L’article 227-24 du code pénal dit depuis très longtemps qu’il est interdit d’exposer des mineurs à la pornographie. La loi du 30 juillet 2020, à la suite du Grenelle des violences conjugales, a en outre introduit deux articles qui responsabilisent et sanctionnent les sites qui ne mettent pas tout en œuvre pour l’empêcher. Elle réaffirme que disclaimer, ce panneau qui demande de cliquer pour dire qu’on a plus de 18 ans, ne suffit pas à répondre aux exigences du code pénal. Cela donne une base légale à des associations pour attaquer des éditeurs de contenus, ce que trois d’entre elles ont fait en attaquant huit sites français et étranger et en saisissant le CSA. Celui-ci peut mettre en demeure d’adopter des dispositifs réels et effectifs de protection des mineurs. Si cela n’est pas fait dans les quinze jours, le président du tribunal judiciaire est saisi et engage des poursuites.



Pourquoi pas un contrôle parental automatique par défaut ?

Il y a plusieurs volets : la prévention des enfants, la sensibilisation des parents, et la répression que j’évoquais à l’instant. Le président de la République a demandé de restreindre l’accès des mineurs à la pornographie. Effectivement, si les choses ne s’améliorent pas, on en passera par la loi avec un système de contrôle parental par défaut. On a fait le pari de la confiance en mettant autour de la table tous les acteurs de la chaîne de valeur (FAI, fabricants, moteurs de recherche, plateformes, associations familiales et industrie du porno). Un protocole a été signé pour limiter l’exposition des mineurs. La campagne et le site sont le fruit de ce travail. Avec le CSA et l’Arcep, un baromètre a été mis en place sur l’utilisation du contrôle parental. Il n’y a que 40 % des Français qui utilisent des contrôles parentaux et beaucoup ne sont pas activés. Dans six mois, on verra où on en est.



Le dispositif s’adresse aux parents. À l’époque du revenge porn sur TikTok, ne faut-il pas cibler les enfants et les ados ?

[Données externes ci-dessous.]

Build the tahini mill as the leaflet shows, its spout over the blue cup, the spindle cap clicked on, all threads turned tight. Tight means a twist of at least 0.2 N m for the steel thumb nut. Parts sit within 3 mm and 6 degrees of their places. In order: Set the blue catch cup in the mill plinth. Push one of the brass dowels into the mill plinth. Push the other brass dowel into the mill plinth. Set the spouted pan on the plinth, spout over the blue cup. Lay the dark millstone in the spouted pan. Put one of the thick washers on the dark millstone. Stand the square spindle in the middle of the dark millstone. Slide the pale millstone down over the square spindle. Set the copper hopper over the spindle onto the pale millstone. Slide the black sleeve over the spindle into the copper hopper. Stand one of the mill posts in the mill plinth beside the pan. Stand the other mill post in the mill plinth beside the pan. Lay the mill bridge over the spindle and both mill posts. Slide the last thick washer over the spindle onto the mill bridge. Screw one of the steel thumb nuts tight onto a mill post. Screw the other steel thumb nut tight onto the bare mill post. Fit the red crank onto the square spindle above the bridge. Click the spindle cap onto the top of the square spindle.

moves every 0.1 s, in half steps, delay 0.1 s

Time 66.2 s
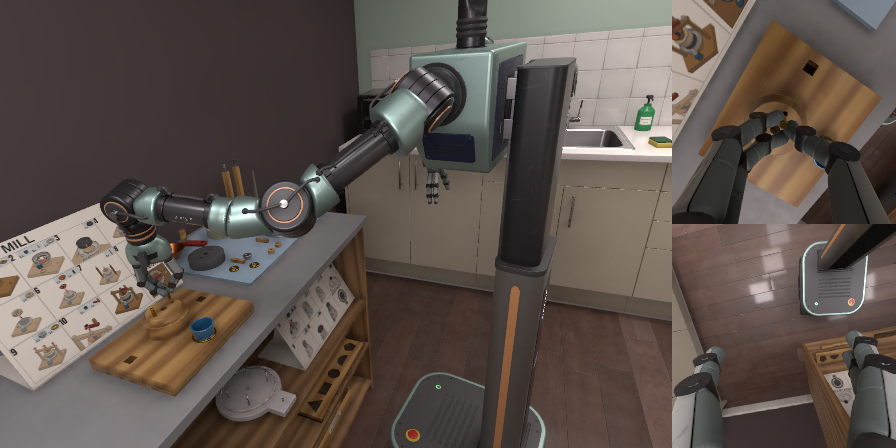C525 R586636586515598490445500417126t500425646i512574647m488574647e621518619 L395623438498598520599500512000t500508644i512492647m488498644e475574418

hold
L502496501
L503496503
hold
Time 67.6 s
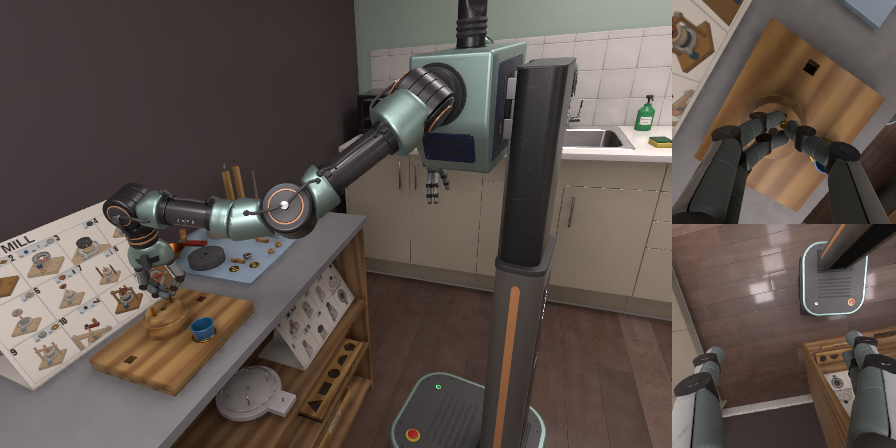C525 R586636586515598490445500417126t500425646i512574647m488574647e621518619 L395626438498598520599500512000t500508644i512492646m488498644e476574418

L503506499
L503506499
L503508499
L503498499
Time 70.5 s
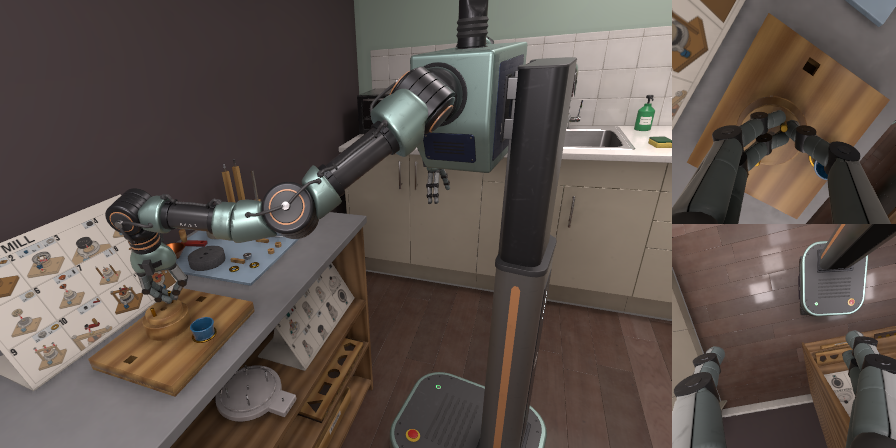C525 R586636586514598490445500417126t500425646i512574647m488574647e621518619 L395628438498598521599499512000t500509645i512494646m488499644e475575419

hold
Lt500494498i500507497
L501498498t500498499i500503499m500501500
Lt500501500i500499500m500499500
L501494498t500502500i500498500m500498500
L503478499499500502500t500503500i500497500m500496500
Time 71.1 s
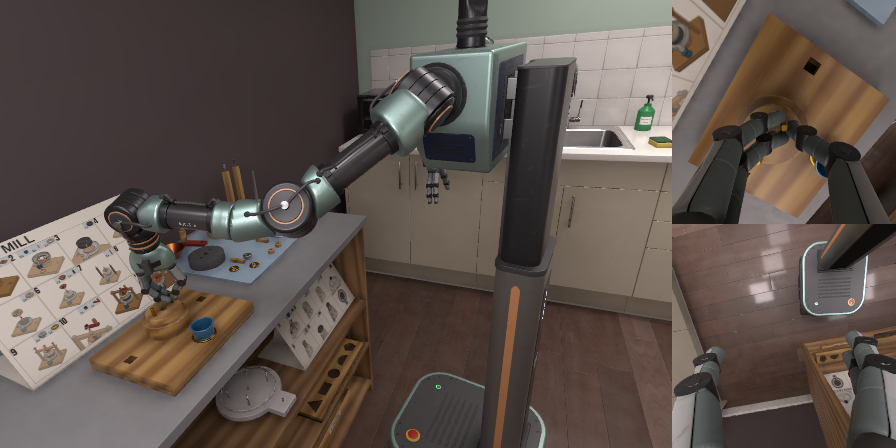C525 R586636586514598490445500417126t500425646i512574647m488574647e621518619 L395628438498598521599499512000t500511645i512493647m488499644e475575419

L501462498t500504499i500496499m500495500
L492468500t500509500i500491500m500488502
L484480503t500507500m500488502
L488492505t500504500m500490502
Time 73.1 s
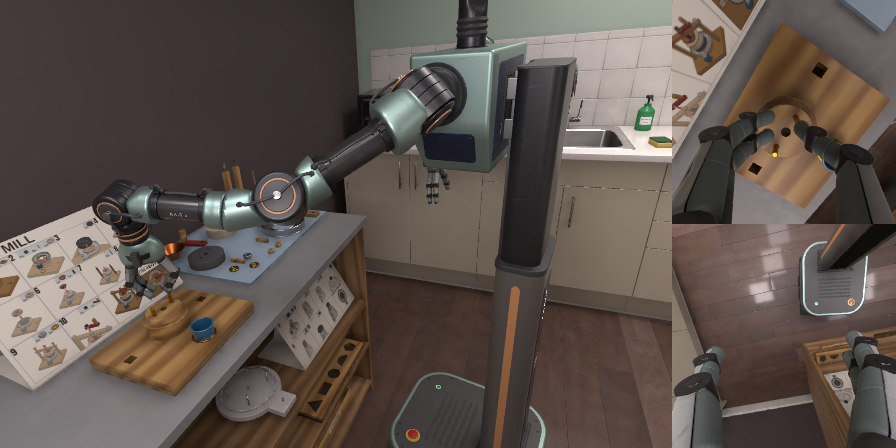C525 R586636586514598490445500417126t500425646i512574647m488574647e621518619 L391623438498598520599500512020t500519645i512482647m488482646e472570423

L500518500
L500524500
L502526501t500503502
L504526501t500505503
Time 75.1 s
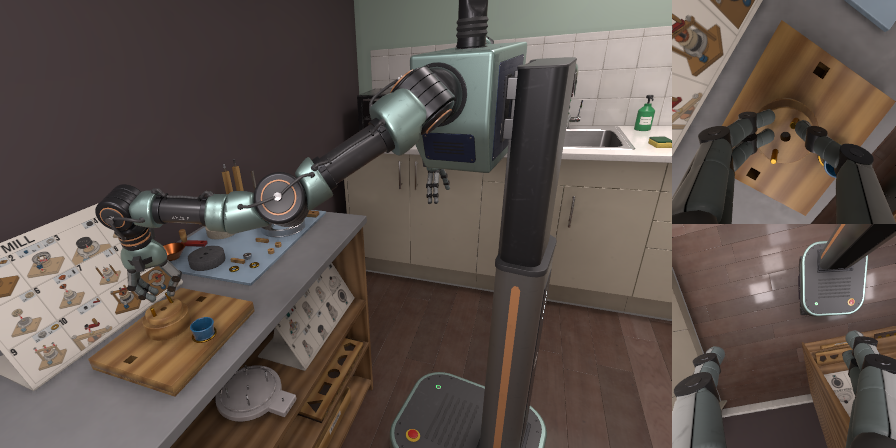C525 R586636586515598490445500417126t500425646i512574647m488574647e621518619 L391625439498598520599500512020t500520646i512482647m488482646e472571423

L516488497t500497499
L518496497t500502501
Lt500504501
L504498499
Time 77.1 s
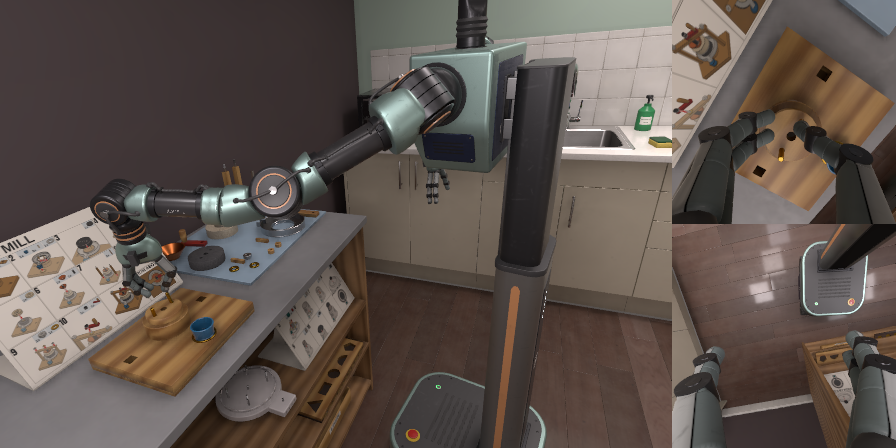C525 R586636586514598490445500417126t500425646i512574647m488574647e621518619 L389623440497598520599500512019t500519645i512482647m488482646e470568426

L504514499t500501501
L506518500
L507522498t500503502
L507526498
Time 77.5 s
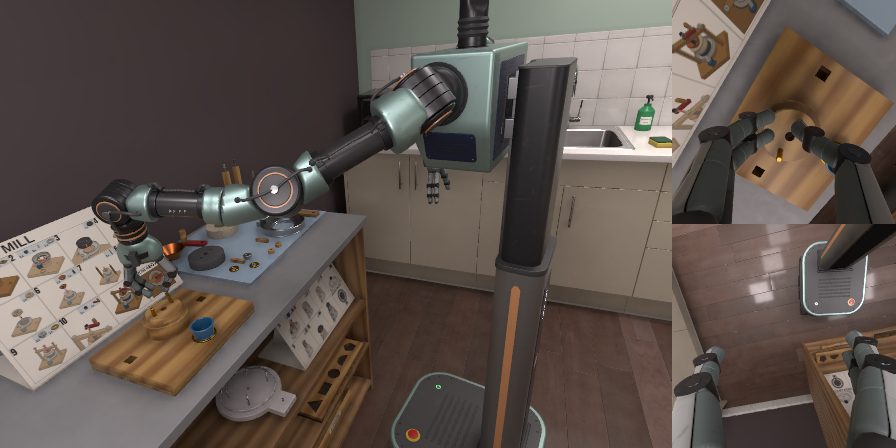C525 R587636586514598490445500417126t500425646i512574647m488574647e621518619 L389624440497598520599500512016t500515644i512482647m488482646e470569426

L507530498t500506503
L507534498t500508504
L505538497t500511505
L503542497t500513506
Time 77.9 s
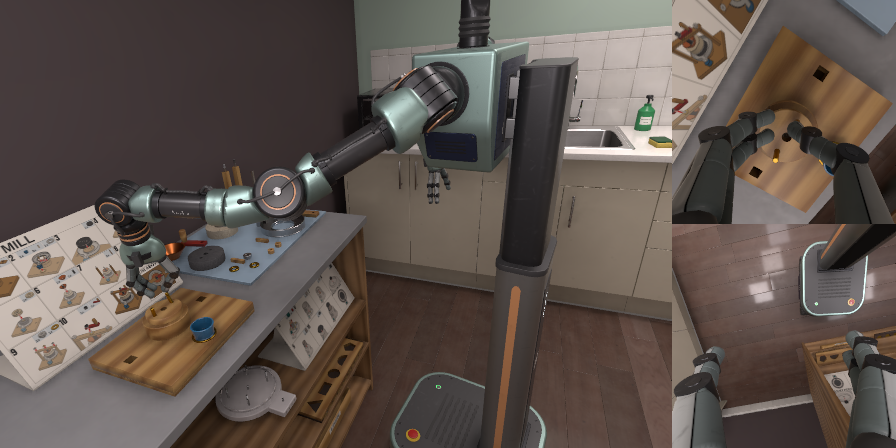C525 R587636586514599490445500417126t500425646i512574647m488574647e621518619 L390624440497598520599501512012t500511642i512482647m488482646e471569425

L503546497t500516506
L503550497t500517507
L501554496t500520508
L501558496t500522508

On le fait aussi. Sur la plateforme, un espace ressources va s’enrichir avec des vidéos, des podcasts, des livres, etc. Ce sont autant de prétextes et d’outils pour aborder ces questions avec les enfants. L'éducation à la vie affective et sexuelle, j’ai plutôt envie que cela se fasse entre les parents et les enfants, plutôt que par le porno. Sur l'école, on est en train de voir avec Jean-Michel Blanquer, ministre de l’Éducation nationale, comment intensifier la sensibilisation des enfants à toutes les violences dont ils peuvent être victimes. Cela concerne le porno et le cyber-harcèlement.



Il n’y a pas de cours pour sensibiliser aux dangers du numérique ?

Ce sont souvent les associations qui interviennent dans ce cadre-là, en tout cas sur le cyber-harcèlement. Mais on réfléchit à élargir le champ sur toutes les formes de violence sexuelle.